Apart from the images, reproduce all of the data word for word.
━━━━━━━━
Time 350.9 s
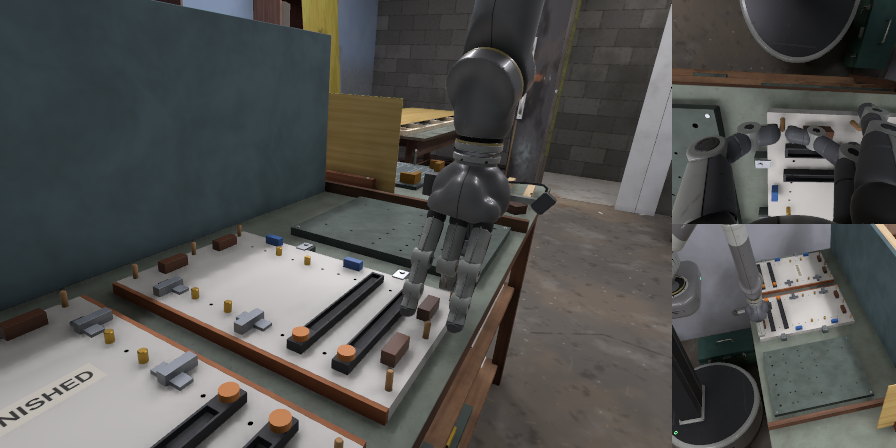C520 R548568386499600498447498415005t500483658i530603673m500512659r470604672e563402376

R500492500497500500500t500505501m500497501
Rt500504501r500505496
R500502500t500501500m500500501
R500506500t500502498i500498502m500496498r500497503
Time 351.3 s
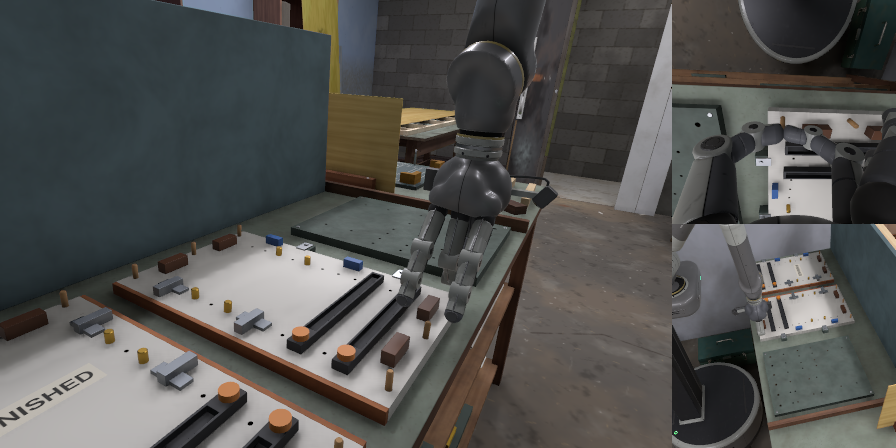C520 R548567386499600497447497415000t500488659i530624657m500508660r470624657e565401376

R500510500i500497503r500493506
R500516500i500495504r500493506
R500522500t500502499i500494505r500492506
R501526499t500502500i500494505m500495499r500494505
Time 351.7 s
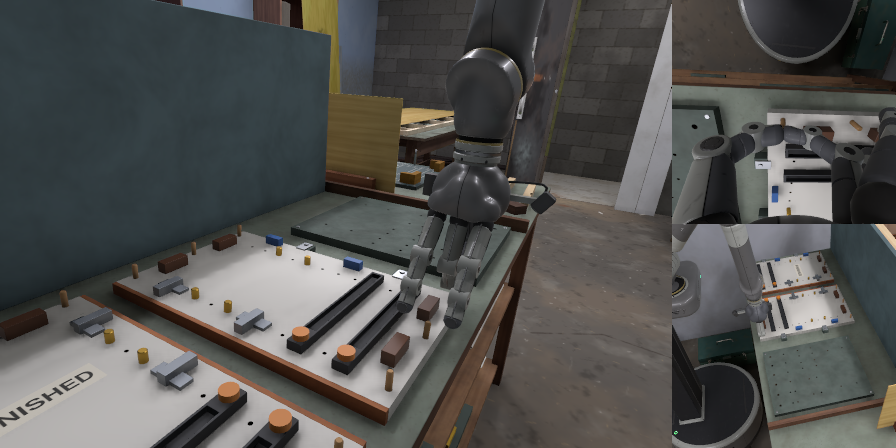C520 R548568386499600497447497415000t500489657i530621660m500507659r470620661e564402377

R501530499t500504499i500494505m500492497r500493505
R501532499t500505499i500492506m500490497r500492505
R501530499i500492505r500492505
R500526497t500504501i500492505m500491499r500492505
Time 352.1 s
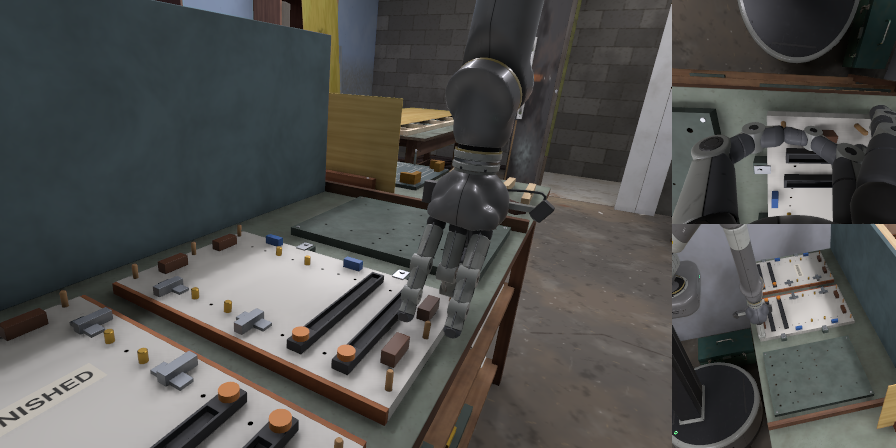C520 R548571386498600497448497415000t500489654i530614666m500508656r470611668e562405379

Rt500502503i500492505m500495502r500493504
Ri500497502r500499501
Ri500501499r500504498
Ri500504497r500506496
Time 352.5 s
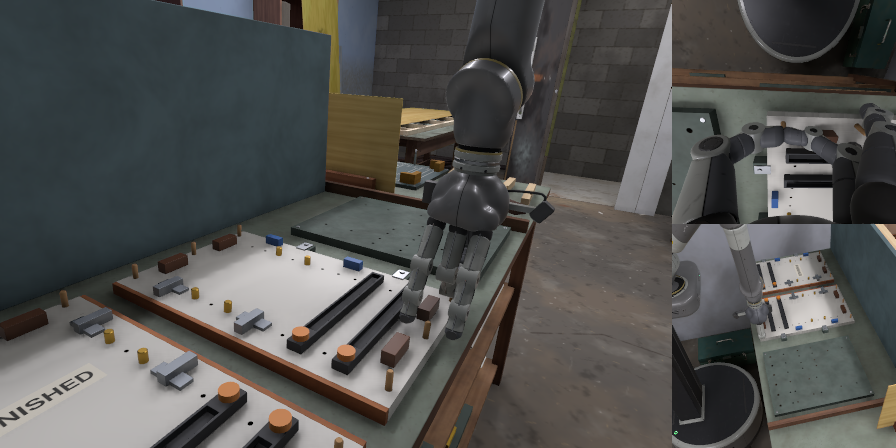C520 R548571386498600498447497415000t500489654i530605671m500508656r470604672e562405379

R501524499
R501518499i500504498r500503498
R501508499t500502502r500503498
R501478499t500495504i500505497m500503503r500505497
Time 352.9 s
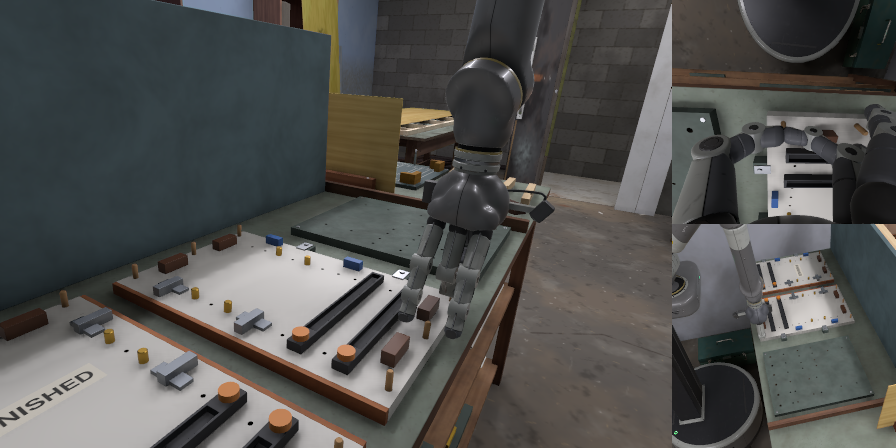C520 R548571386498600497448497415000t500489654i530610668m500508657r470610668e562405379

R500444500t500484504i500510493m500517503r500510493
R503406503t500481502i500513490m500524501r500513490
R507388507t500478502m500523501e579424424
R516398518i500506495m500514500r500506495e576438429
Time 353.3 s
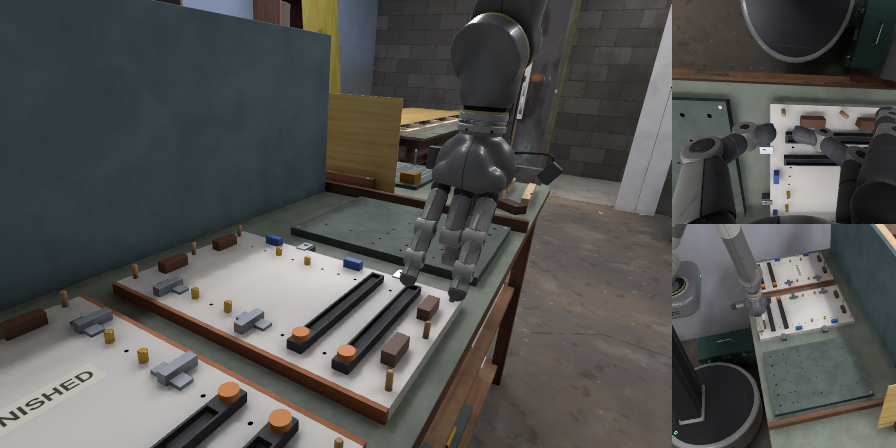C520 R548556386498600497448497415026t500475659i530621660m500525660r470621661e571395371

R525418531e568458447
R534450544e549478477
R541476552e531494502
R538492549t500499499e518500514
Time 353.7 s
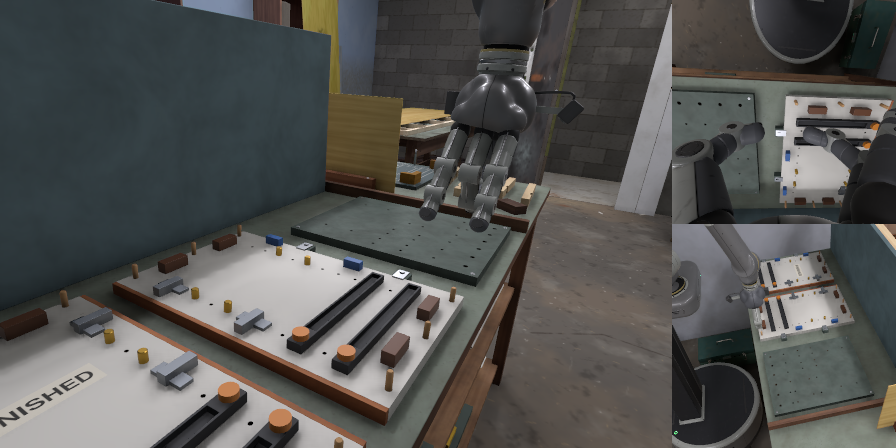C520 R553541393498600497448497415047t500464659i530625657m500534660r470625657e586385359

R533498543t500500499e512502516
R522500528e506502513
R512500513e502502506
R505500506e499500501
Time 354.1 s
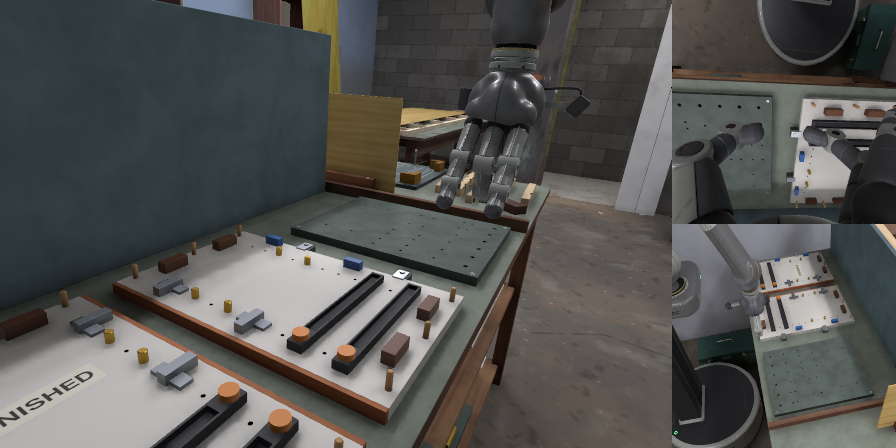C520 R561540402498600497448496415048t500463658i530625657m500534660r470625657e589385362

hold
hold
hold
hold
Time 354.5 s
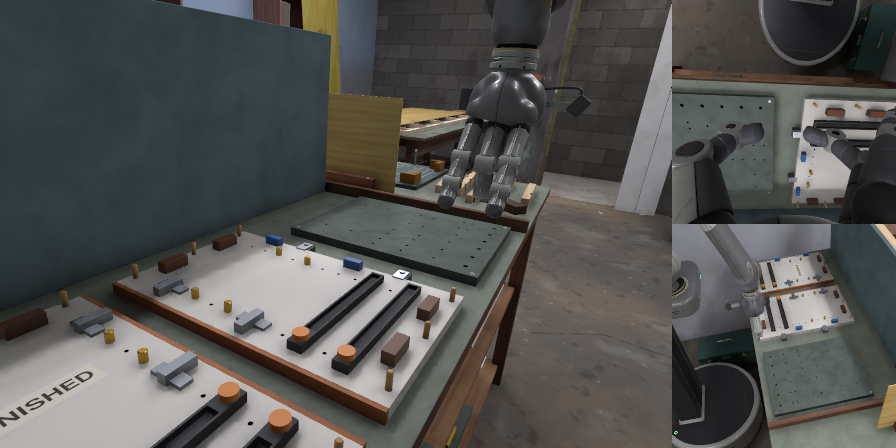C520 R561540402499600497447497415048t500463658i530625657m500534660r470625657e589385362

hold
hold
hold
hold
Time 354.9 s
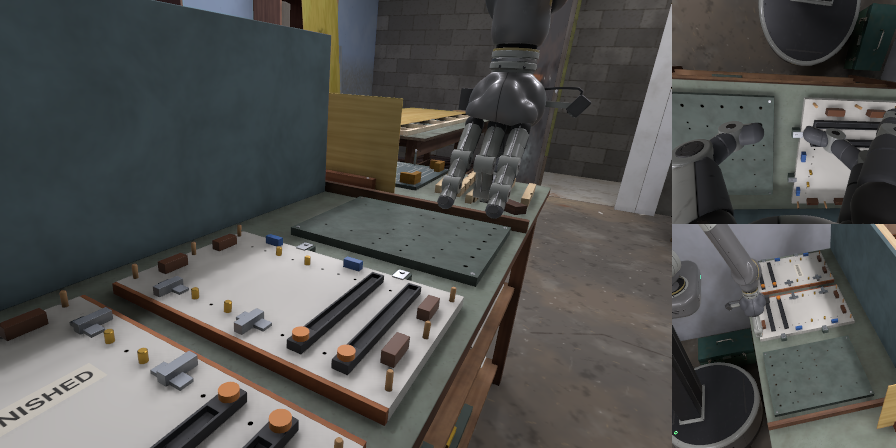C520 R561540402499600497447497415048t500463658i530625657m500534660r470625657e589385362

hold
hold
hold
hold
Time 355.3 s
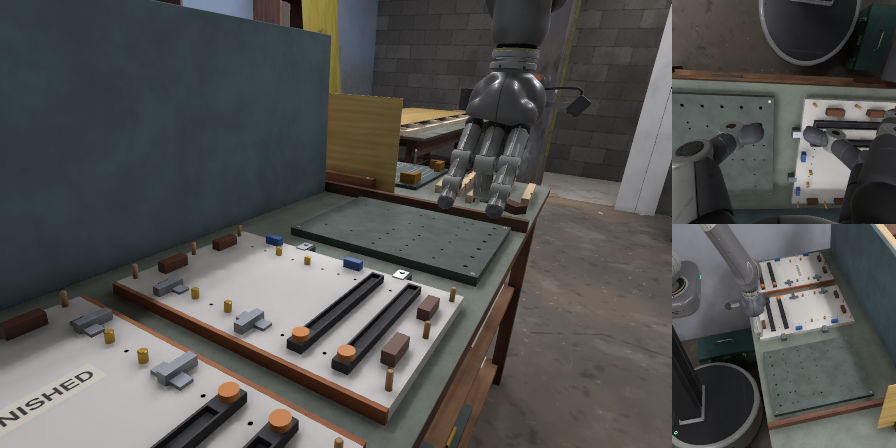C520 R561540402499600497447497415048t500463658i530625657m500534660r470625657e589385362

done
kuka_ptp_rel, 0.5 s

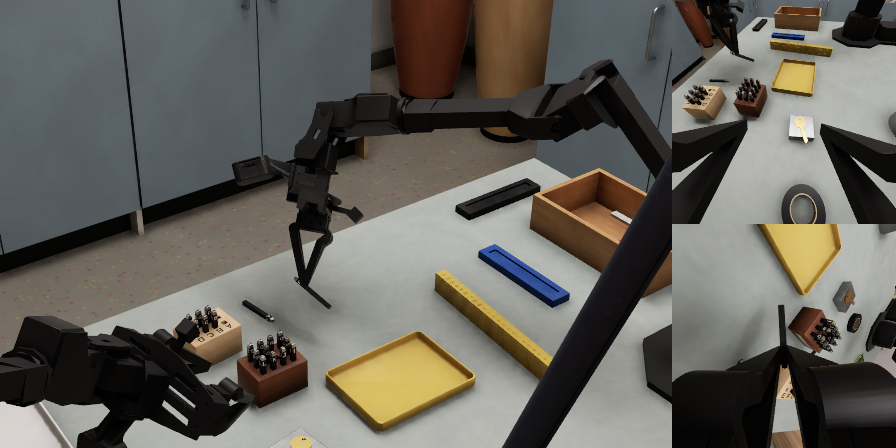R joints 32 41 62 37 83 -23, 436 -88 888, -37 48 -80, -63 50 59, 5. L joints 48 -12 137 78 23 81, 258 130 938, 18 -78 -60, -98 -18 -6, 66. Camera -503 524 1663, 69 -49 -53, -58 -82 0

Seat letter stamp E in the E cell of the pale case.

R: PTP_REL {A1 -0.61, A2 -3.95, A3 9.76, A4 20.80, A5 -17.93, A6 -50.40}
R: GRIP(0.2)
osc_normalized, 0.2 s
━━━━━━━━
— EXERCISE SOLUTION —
Time 350.9 s
C520 R548568386499600498447498415005t500483658i530603673m500512659r470604672e563402376

R500492500497500500500t500505501m500497501
Rt500504501r500505496
R500502500t500501500m500500501
R500506500t500502498i500498502m500496498r500497503
Time 351.3 s
C520 R548567386499600497447497415000t500488659i530624657m500508660r470624657e565401376

R500510500i500497503r500493506
R500516500i500495504r500493506
R500522500t500502499i500494505r500492506
R501526499t500502500i500494505m500495499r500494505
Time 351.7 s
C520 R548568386499600497447497415000t500489657i530621660m500507659r470620661e564402377

R501530499t500504499i500494505m500492497r500493505
R501532499t500505499i500492506m500490497r500492505
R501530499i500492505r500492505
R500526497t500504501i500492505m500491499r500492505
Time 352.1 s
C520 R548571386498600497448497415000t500489654i530614666m500508656r470611668e562405379

Rt500502503i500492505m500495502r500493504
Ri500497502r500499501
Ri500501499r500504498
Ri500504497r500506496
Time 352.5 s
C520 R548571386498600498447497415000t500489654i530605671m500508656r470604672e562405379

R501524499
R501518499i500504498r500503498
R501508499t500502502r500503498
R501478499t500495504i500505497m500503503r500505497
Time 352.9 s
C520 R548571386498600497448497415000t500489654i530610668m500508657r470610668e562405379

R500444500t500484504i500510493m500517503r500510493
R503406503t500481502i500513490m500524501r500513490
R507388507t500478502m500523501e579424424
R516398518i500506495m500514500r500506495e576438429
Time 353.3 s
C520 R548556386498600497448497415026t500475659i530621660m500525660r470621661e571395371

R525418531e568458447
R534450544e549478477
R541476552e531494502
R538492549t500499499e518500514
Time 353.7 s
C520 R553541393498600497448497415047t500464659i530625657m500534660r470625657e586385359

R533498543t500500499e512502516
R522500528e506502513
R512500513e502502506
R505500506e499500501
Time 354.1 s
C520 R561540402498600497448496415048t500463658i530625657m500534660r470625657e589385362

hold
hold
hold
hold
Time 354.5 s
C520 R561540402499600497447497415048t500463658i530625657m500534660r470625657e589385362

hold
hold
hold
hold
Time 354.9 s
C520 R561540402499600497447497415048t500463658i530625657m500534660r470625657e589385362

hold
hold
hold
hold
Time 355.3 s
C520 R561540402499600497447497415048t500463658i530625657m500534660r470625657e589385362

done
kuka_ptp_rel, 0.5 s

R joints 32 41 62 37 83 -23, 436 -88 888, -37 48 -80, -63 50 59, 5. L joints 48 -12 137 78 23 81, 258 130 938, 18 -78 -60, -98 -18 -6, 66. Camera -503 524 1663, 69 -49 -53, -58 -82 0

Seat letter stamp E in the E cell of the pale case.

R: PTP_REL {A1 -0.61, A2 -3.95, A3 9.76, A4 20.80, A5 -17.93, A6 -50.40}
R: GRIP(0.2)
osc_normalized, 0.2 s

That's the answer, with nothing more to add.